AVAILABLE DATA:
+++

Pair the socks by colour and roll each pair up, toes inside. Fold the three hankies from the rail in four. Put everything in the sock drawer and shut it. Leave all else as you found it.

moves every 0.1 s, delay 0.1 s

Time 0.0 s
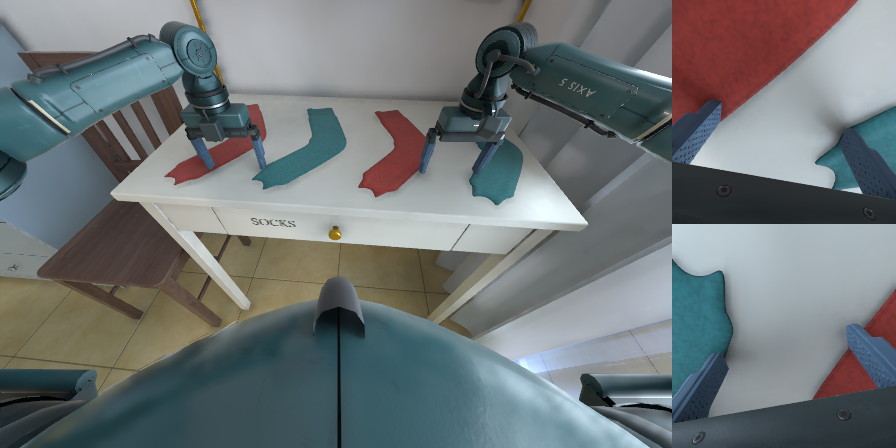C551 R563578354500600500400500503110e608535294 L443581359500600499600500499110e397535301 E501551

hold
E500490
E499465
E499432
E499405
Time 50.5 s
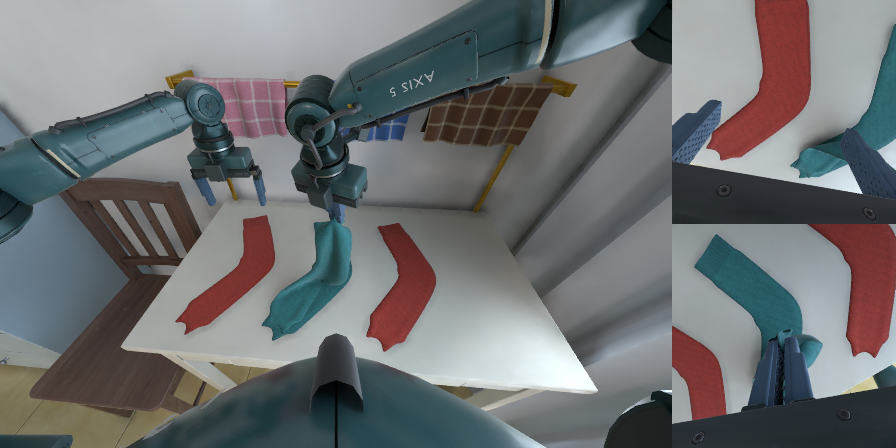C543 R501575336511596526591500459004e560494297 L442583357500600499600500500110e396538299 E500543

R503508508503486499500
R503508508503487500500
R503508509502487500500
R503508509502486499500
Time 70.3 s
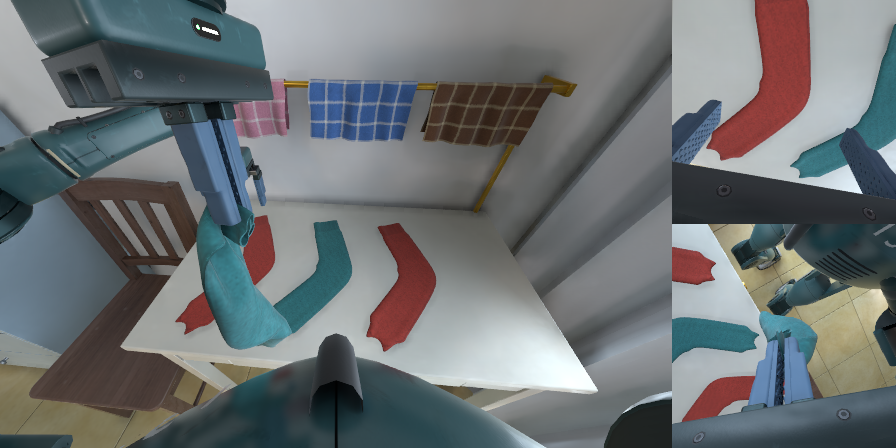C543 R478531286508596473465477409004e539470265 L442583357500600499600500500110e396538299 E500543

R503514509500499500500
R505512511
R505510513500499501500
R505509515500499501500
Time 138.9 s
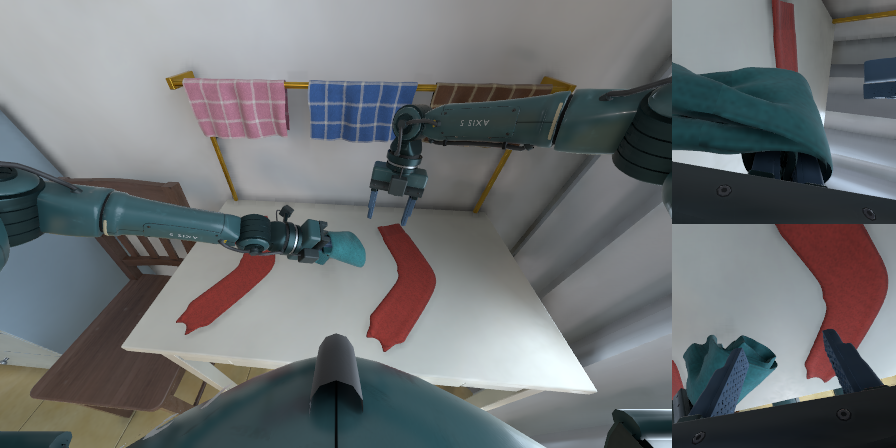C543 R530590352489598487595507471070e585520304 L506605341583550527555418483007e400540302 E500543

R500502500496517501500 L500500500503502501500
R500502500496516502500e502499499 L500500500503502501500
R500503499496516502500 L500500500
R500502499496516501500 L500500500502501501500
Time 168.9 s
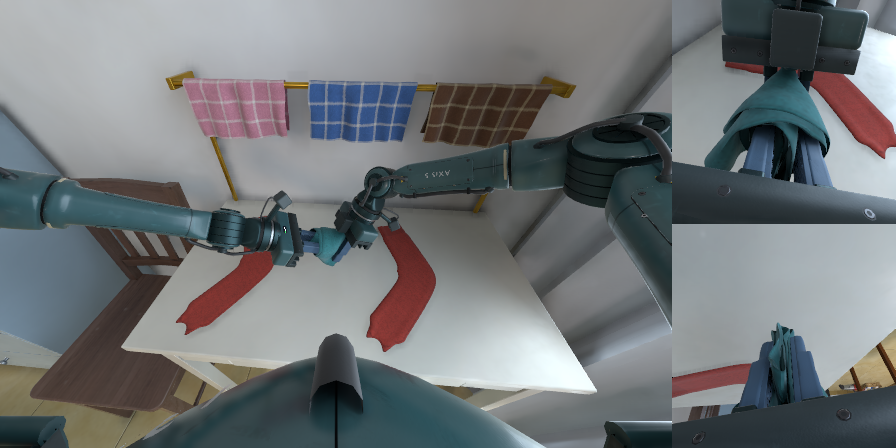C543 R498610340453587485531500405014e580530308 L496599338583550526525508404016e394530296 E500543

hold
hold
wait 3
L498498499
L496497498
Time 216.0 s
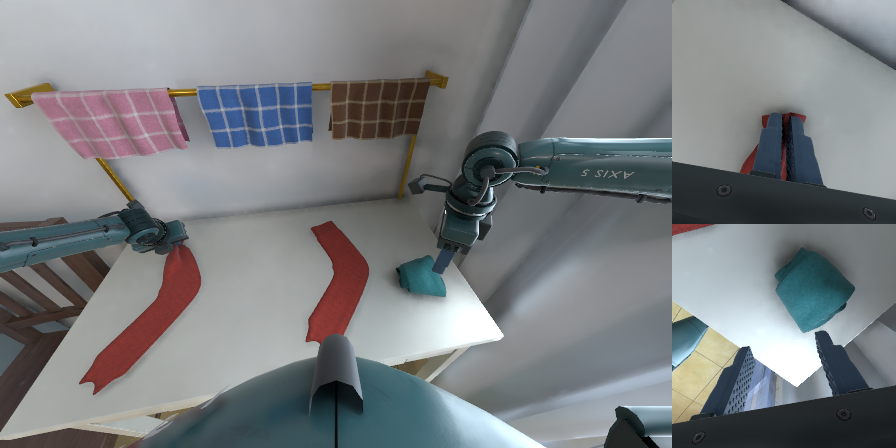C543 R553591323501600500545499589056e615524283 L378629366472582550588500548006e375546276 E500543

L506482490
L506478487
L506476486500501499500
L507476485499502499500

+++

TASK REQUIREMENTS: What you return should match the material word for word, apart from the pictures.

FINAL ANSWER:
Pair the socks by colour and roll each pair up, toes inside. Fold the three hankies from the rail in four. Put everything in the sock drawer and shut it. Leave all else as you found it.

moves every 0.1 s, delay 0.1 s

Time 0.0 s
C551 R563578354500600500400500503110e608535294 L443581359500600499600500499110e397535301 E501551

hold
E500490
E499465
E499432
E499405
Time 50.5 s
C543 R501575336511596526591500459004e560494297 L442583357500600499600500500110e396538299 E500543

R503508508503486499500
R503508508503487500500
R503508509502487500500
R503508509502486499500
Time 70.3 s
C543 R478531286508596473465477409004e539470265 L442583357500600499600500500110e396538299 E500543

R503514509500499500500
R505512511
R505510513500499501500
R505509515500499501500
Time 138.9 s
C543 R530590352489598487595507471070e585520304 L506605341583550527555418483007e400540302 E500543

R500502500496517501500 L500500500503502501500
R500502500496516502500e502499499 L500500500503502501500
R500503499496516502500 L500500500
R500502499496516501500 L500500500502501501500
Time 168.9 s
C543 R498610340453587485531500405014e580530308 L496599338583550526525508404016e394530296 E500543

hold
hold
wait 3
L498498499
L496497498
Time 216.0 s
C543 R553591323501600500545499589056e615524283 L378629366472582550588500548006e375546276 E500543

L506482490
L506478487
L506476486500501499500
L507476485499502499500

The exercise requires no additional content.